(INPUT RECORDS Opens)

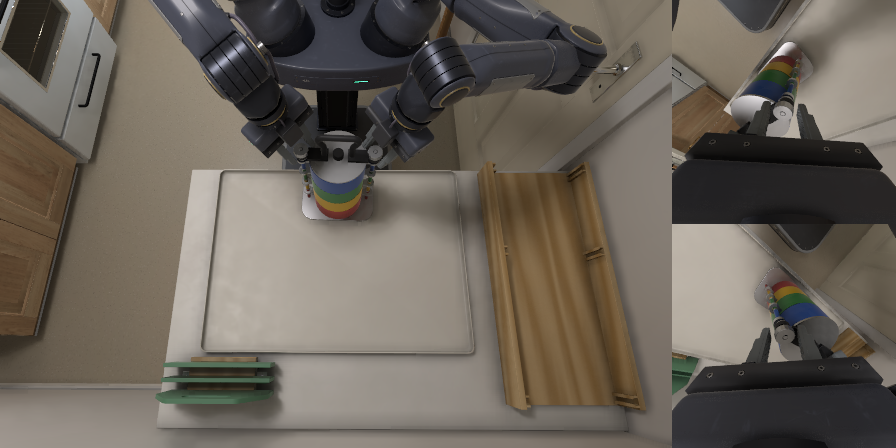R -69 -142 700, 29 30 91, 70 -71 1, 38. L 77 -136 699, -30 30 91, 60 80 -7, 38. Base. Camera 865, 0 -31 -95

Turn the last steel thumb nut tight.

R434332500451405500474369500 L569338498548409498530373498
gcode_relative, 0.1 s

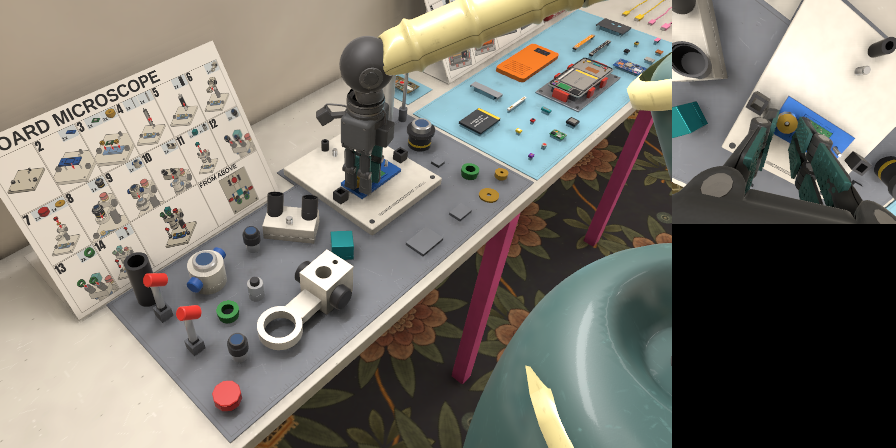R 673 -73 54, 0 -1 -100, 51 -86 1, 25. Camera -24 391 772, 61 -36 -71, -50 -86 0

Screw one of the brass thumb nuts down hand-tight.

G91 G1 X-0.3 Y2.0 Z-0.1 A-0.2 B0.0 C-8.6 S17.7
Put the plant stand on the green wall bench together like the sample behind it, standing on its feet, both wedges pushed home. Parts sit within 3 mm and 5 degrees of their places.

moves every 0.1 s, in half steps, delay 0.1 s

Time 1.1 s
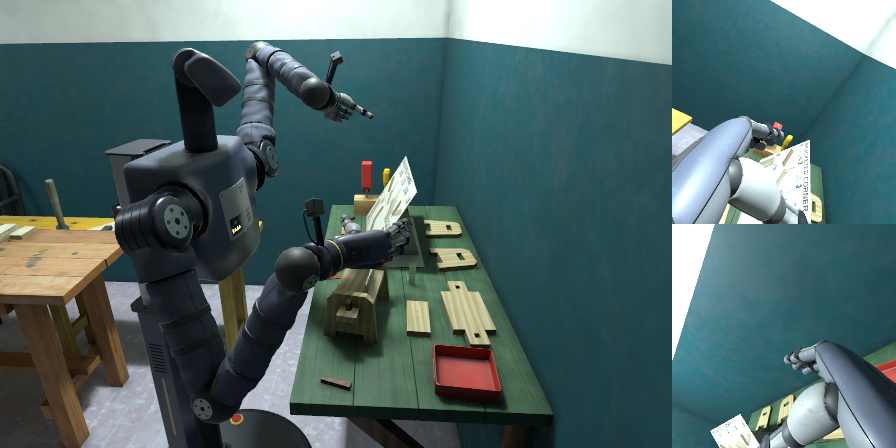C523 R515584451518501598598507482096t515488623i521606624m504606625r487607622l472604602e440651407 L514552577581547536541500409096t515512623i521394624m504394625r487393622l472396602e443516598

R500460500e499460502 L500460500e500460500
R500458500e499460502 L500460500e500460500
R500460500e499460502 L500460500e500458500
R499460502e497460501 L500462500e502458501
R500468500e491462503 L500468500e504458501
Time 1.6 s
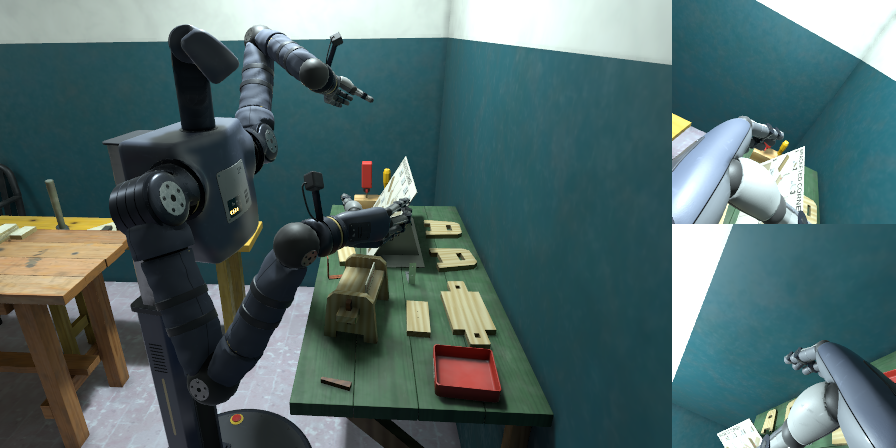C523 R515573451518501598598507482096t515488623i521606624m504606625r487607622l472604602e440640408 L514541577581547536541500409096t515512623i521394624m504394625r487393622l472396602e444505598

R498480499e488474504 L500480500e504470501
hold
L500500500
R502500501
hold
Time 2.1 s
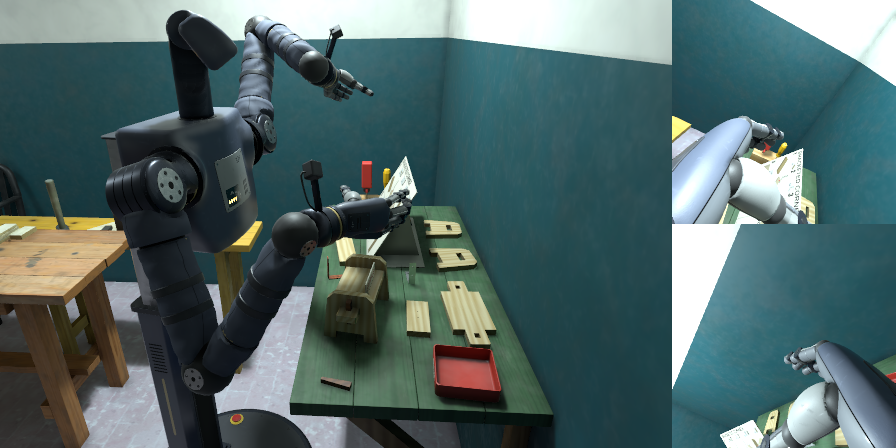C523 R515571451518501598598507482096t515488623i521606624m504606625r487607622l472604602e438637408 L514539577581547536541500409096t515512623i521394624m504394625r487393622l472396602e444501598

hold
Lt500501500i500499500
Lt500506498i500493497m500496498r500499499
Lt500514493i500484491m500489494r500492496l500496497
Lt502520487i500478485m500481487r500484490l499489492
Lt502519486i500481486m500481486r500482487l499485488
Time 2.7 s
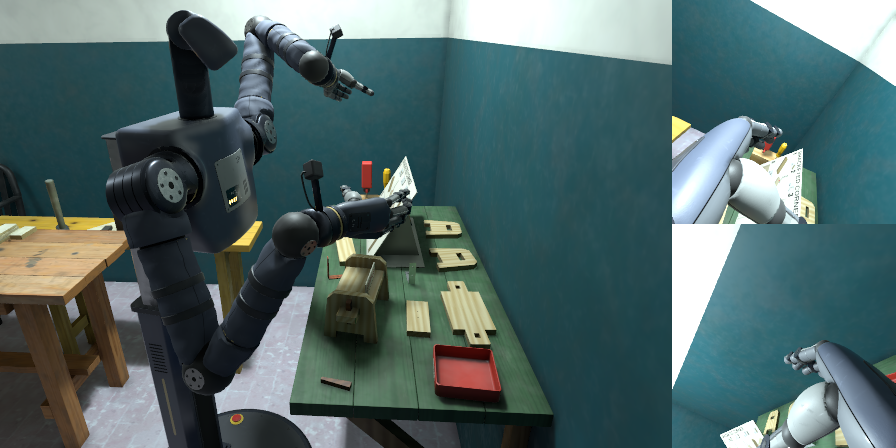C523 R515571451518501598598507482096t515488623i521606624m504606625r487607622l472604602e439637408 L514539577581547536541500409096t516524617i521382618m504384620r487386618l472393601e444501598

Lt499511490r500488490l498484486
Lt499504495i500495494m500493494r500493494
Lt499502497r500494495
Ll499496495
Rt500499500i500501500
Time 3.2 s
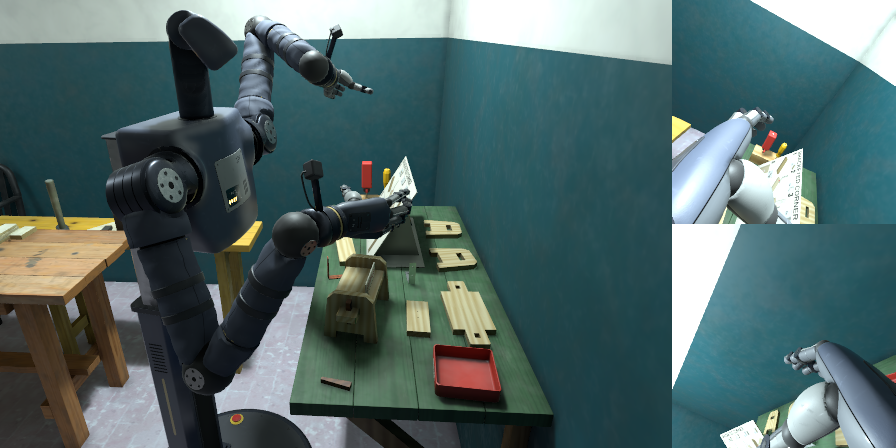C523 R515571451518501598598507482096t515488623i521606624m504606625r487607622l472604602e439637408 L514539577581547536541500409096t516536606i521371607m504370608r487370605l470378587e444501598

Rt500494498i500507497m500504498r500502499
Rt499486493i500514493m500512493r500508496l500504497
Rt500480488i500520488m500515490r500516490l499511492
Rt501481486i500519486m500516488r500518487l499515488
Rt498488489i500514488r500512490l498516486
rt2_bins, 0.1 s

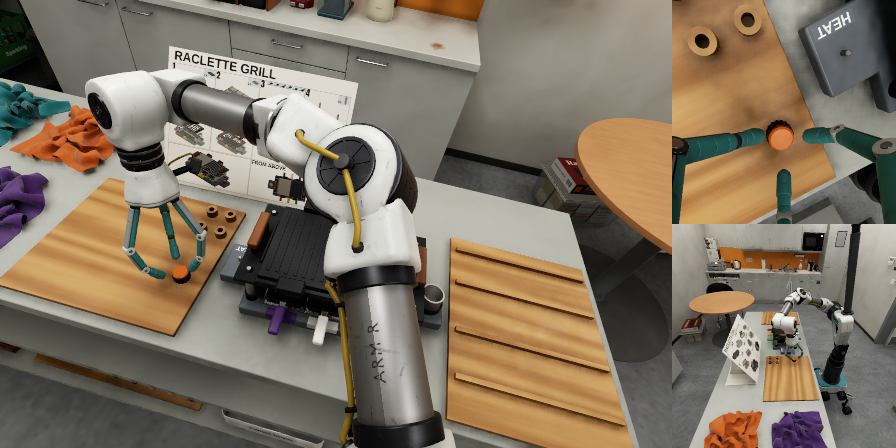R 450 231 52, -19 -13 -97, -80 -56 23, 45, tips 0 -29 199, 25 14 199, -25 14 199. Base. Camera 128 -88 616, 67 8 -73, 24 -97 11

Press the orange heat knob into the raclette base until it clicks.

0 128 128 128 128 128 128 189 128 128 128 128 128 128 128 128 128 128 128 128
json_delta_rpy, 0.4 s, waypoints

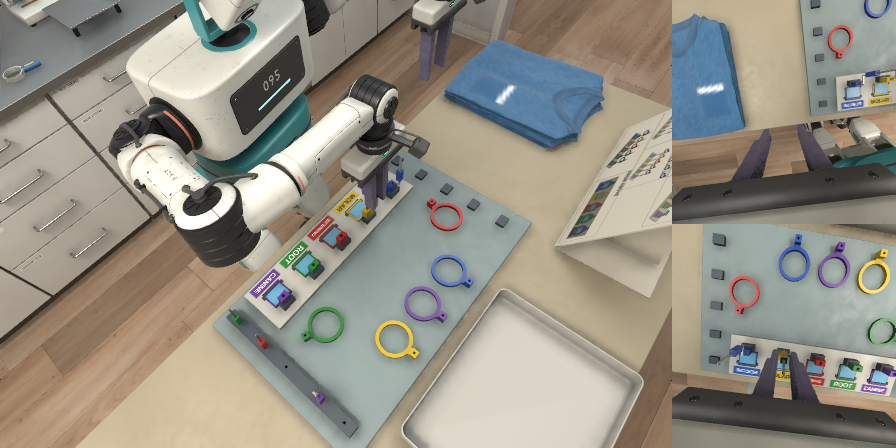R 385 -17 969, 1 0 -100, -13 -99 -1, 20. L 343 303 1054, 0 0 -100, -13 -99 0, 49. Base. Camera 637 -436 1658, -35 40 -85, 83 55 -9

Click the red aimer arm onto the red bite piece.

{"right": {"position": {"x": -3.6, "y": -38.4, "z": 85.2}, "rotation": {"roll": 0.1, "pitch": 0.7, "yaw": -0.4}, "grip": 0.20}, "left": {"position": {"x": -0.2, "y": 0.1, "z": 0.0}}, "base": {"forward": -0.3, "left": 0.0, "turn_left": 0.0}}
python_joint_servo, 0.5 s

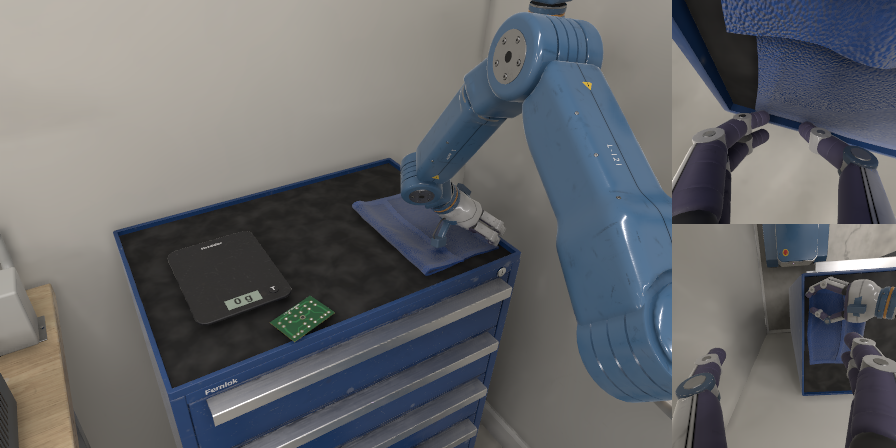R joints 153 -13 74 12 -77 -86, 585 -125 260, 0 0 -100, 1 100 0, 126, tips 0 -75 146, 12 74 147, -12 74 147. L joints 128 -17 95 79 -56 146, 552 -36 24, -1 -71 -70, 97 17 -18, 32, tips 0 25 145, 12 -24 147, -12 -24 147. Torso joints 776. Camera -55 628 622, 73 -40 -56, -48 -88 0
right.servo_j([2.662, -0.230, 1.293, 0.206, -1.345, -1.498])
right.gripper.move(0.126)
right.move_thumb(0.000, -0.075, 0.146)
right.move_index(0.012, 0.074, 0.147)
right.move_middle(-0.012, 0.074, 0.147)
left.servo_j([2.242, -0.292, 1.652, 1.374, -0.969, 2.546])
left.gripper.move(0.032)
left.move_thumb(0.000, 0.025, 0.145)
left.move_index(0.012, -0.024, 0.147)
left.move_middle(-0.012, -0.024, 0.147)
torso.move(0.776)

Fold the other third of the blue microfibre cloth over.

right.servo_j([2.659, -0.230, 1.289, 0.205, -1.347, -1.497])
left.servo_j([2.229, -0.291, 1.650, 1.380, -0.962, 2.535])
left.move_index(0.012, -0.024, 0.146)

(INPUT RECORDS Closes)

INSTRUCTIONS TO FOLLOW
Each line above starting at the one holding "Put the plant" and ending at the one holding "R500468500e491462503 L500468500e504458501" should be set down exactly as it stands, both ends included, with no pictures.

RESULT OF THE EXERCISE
Put the plant stand on the green wall bench together like the sample behind it, standing on its feet, both wedges pushed home. Parts sit within 3 mm and 5 degrees of their places.

moves every 0.1 s, in half steps, delay 0.1 s

Time 1.1 s
C523 R515584451518501598598507482096t515488623i521606624m504606625r487607622l472604602e440651407 L514552577581547536541500409096t515512623i521394624m504394625r487393622l472396602e443516598

R500460500e499460502 L500460500e500460500
R500458500e499460502 L500460500e500460500
R500460500e499460502 L500460500e500458500
R499460502e497460501 L500462500e502458501
R500468500e491462503 L500468500e504458501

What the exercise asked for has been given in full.